Les livres de Sigrid Hunke
Les autres livres de Sigrid Hunke ont également été essentiel pour nous :
◊ Europas andere Religion – Die Überwindung der religiösen Krise (= L’autre religion de l’Europe. Le dépassement de la crise religieuse), 1969. Ce livre fondamental a été réédité in extenso en 1997 sous le titre de Europas eigene Religion (= La religion spécifique de l’Europe) chez l’éditeur Grabert. Il a connu aussi une édition de poche en 1981 : Europas eigene Religion – Der Glaube der Ketzer (= La religion spécifique de l’Europe – La foi des hérétiques) chez Bastei-Lübbe.
◊ En 1971 paraît Das Ende des Zwiespaltes – Zur Diagnose und Therapie einer kranken Gesellschaft (= La fin de la césure dualiste – Diagnostic et thérapie d’une société malade).
◊ En 1979, parution d’un autre ouvrage fondamental, toujours dans la même trajectoire : Glauben und Wissen. Die Einheit europäischer Religion und Naturwissenschaft (= Foi et savoir. L’unité de la religion européenne et des sciences naturelles).
◊ Chez Seewald en 1974 paraît un manifeste : Das nachkommunistische Manifest – Der dialektische Unitarismus als Alternative (= Le manifeste post-communiste – L’unitarisme dialectique comme alternative). L’“Association internationale des femmes-philosophes”, à laquelle appartenait Sigrid Hunke, a été fort enthousiasmé par la parution de ce manifeste et a demandé à l’auteur de le rendre plus accessible au grand public. L’association y voyait l’ébauche d’un monde futur.

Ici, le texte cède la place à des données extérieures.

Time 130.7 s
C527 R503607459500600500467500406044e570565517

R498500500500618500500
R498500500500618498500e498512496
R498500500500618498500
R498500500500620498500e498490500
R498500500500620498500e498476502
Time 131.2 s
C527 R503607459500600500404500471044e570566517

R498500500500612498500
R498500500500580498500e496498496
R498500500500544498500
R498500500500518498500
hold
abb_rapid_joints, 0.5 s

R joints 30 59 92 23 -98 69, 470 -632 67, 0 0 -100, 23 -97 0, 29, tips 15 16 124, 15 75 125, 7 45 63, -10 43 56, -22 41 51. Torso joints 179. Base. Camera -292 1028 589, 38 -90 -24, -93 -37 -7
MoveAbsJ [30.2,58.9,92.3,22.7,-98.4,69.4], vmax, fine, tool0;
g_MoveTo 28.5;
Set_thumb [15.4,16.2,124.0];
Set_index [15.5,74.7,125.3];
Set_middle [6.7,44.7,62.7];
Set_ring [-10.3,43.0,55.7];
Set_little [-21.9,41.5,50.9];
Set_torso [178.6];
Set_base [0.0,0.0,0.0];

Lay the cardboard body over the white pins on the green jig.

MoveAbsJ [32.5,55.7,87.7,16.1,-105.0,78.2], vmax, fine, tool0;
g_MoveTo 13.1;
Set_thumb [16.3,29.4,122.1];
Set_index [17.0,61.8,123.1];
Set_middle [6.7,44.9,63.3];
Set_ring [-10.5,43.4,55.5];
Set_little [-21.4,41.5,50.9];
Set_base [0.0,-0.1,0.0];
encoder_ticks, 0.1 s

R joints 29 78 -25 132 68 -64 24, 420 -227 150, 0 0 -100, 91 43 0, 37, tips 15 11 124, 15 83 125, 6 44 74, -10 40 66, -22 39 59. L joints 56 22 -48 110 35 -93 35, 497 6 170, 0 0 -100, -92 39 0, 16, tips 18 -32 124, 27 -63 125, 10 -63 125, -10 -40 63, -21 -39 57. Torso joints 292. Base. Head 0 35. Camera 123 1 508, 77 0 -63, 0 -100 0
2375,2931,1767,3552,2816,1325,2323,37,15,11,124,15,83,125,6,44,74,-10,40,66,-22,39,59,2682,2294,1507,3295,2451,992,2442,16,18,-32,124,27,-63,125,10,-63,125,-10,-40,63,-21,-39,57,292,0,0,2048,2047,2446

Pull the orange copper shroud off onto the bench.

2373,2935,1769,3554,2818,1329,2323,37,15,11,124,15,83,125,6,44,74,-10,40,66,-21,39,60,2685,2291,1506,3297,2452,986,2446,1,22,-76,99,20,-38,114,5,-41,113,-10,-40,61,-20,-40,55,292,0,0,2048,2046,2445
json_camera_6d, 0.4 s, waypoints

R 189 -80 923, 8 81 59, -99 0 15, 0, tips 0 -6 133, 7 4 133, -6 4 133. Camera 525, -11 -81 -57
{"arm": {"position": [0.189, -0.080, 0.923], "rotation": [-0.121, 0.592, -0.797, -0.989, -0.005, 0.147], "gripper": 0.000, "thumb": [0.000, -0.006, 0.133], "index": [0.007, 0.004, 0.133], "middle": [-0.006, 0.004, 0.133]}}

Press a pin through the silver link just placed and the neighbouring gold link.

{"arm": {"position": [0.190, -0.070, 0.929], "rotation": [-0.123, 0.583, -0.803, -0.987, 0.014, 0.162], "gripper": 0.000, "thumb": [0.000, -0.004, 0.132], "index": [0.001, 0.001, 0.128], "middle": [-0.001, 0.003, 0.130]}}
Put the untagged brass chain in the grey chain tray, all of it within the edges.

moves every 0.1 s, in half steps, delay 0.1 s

◊ En 1986, Sigrid Hunke publie Tod, was ist dein Sinn ?, ouvrage sur le sens de la mort (cf. la recension de Bertrand Eeckhoudt, « Les religions et la mort », in : Vouloir, n°35/36, janv.-févr. 1987).
◊ En 1989, paraît Von Untergang des Abendlandes zum Aufgang Europas – Bewußtseinswandel und Zukunftsperspektiven (= Du déclin de l’Occident à l’avènement de l’Europe – Mutation de conscience et perspectives d’avenir). Sur la jaquette du livre, Sigrid Hunke est décrite comme un « Spengler positif », vu son inébranlable foi en l’avenir : « Dans un processus monstrueux de fusion et de recomposition, l’Occident chrétien est en train de périr inexorablement dans ses valeurs et ses structures, on aperçoit déjà partout, —entre les ruines et les résidus des vieilles structures dualistes, dangereusement hostiles les unes aux autres, se diffamant mutuellement,— poindre les nouveaux développements évolutifs d’une Europe future. Celle-ci reposera sur la loi essentielle d’unicité et d’holicité tapie originellement au fond de l’homo europaeus et se déployant dans tous les domaines humains et culturels. Ceux-ci reviendront à eux-mêmes et, grâce à un ancrage plus profond dans leur propre spécificité, s’élèveront puissamment à un niveau de culture supérieur ».
Les affirmations contenues dans ce livre, l’attitude positive de Sigrid Hunke, nous apparaissent comme un défi, comme un appel que nous avons le devoir de suivre.
Sigrid Hunke a reçu plusieurs prix et distinctions honorifiques pour ses travaux, dont la « Kant-Plakette » en 1981 et le « Prix Schiller du Peuple allemand » en 1985. Elle était aussi la Président de la « Communauté religieuse des Unitariens allemands ».
En tant qu’Unitariens, nous avons été renforcés dans nos convictions par la personnalité et l’œuvre de Sigrid Hunke. Surtout Europas eigene Religion / La vraie religion de l’Europe a été pour nous un guide permanent, un fil d’Ariane dans l’histoire spirituelle de notre continent. Pour nous, Sigrid Hunke demeurera inoubliable et immortelle.
Bernhard BÜHLER,
Au nom de la « Ligue des Unitariens allemands ».